Non se n’è andato sbattendo la porta, come i suoi amici e compagni che hanno dato vita al Mdp, e ha preferito allontanarsi e riflettere (altra brutta parola di questi tempi) anche sui propri errori. Questa però non è la recensione di un libro ma un pensierino sull’anestesia della ragione e dei sentimenti (o dei risentimenti). Come in tutte le cose della vita, anche per chi fa politica sentirsi parte di una comunità è fondamentale come l’aria.

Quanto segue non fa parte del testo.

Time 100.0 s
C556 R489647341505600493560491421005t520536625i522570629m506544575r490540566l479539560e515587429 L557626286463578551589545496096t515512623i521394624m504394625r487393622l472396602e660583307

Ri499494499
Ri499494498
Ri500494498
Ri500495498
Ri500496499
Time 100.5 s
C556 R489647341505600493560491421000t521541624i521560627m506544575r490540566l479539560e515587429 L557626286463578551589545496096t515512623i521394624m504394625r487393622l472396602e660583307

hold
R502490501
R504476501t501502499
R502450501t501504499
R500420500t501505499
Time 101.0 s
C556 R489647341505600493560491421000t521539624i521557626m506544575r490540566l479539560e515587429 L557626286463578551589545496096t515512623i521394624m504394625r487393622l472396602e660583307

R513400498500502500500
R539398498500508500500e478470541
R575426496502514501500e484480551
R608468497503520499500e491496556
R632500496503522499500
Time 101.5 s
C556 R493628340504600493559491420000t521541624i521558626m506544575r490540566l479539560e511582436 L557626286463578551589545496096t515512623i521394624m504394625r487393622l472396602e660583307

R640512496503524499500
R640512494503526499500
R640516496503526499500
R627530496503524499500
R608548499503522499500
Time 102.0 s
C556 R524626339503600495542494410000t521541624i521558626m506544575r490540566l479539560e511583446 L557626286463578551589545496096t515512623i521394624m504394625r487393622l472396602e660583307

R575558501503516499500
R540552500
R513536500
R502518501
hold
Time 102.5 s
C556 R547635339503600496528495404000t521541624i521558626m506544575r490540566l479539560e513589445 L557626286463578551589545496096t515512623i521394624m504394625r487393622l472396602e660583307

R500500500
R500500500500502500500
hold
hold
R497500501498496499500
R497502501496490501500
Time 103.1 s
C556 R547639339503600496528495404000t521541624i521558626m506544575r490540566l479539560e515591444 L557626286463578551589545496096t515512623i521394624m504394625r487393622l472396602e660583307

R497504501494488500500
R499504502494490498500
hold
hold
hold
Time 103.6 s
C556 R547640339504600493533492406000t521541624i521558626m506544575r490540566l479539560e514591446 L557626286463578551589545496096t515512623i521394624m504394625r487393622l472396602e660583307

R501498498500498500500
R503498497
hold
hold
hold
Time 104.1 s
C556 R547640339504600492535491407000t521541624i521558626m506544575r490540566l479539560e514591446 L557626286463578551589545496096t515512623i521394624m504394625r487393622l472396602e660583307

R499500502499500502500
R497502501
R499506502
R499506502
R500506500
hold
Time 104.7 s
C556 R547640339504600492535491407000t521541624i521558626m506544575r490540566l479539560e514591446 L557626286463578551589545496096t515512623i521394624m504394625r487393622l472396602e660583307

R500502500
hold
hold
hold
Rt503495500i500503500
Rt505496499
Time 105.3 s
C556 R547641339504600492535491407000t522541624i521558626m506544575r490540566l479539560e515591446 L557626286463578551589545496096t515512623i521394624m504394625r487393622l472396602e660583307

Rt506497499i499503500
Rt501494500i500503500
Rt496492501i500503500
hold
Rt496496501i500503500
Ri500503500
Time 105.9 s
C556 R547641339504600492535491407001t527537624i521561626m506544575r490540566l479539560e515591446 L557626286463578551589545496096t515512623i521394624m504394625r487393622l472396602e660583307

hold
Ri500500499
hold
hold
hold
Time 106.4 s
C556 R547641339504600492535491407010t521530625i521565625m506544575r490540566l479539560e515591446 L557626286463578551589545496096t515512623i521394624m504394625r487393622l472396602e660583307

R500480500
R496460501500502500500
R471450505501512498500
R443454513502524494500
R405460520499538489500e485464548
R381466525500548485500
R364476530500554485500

Quando però i rapporti personali si sfasciano, e i tuoi compagni di banco cominciano a deriderti giudicandoti un debole magari perché non alzi la voce e ti sforzi di comprendere (orrore) le ragioni dell’altro, la delusione produce distacco ed autocommiserazione. Capita allora che “ci si diriga altrove per legittima difesa senza accompagnare l’atto di un corredo vitale”, e subentri “l’incapacità di progettare un’alternativa e un pensiero scavato” nella vita reale. Senza nominarli si allude ai Bersani, agli Speranza, e forse a quel Massimo D’Alema che dell’autore è stato maestro. Chi ci ha creduto si può anche difendere con un bel sonnifero sperando al risveglio di non vedere più certe facce. Esiste però un’altra strada: dirsi fino in fondo e senza infingimenti la verità sui propri errori, sulle troppe pigrizie e manchevolezze. Riconoscere a se stessi che le colpe di Renzi non possono nascondere lo “scarto” tra ciò che la sinistra avrebbe potuto essere, non è stata e probabilmente nel presente non può essere. L’alibi che scarica le colpe altrove non regge mentre emerge la “fiacchezza di imputare a un corpo estraneo a noi” l’inadeguatezza della sinistra e la sua forse irrimediabile residualità. Renzi si comporta da Renzi e peggio per lui ma se sulla vicenda Bankitalia dall’arcipelago frantumato della sinistra si è udito solo qualche timido pigolio la colpa esclusiva è della maleducazione del Capo? L’altra sera, a Verona, davanti ai cancelli della Melegatti, storica azienda del pandoro sull’orlo della chiusura, c’erano soltanto le telecamere di “Propaganda Live”, ea parlare con i dipendenti impauriti e smarriti il microfono di Diego “Zoro” Bianchi. Non una bandiera, non un esponente della sinistra. Dove erano finiti? A una rievocazione storica della Mille Miglia?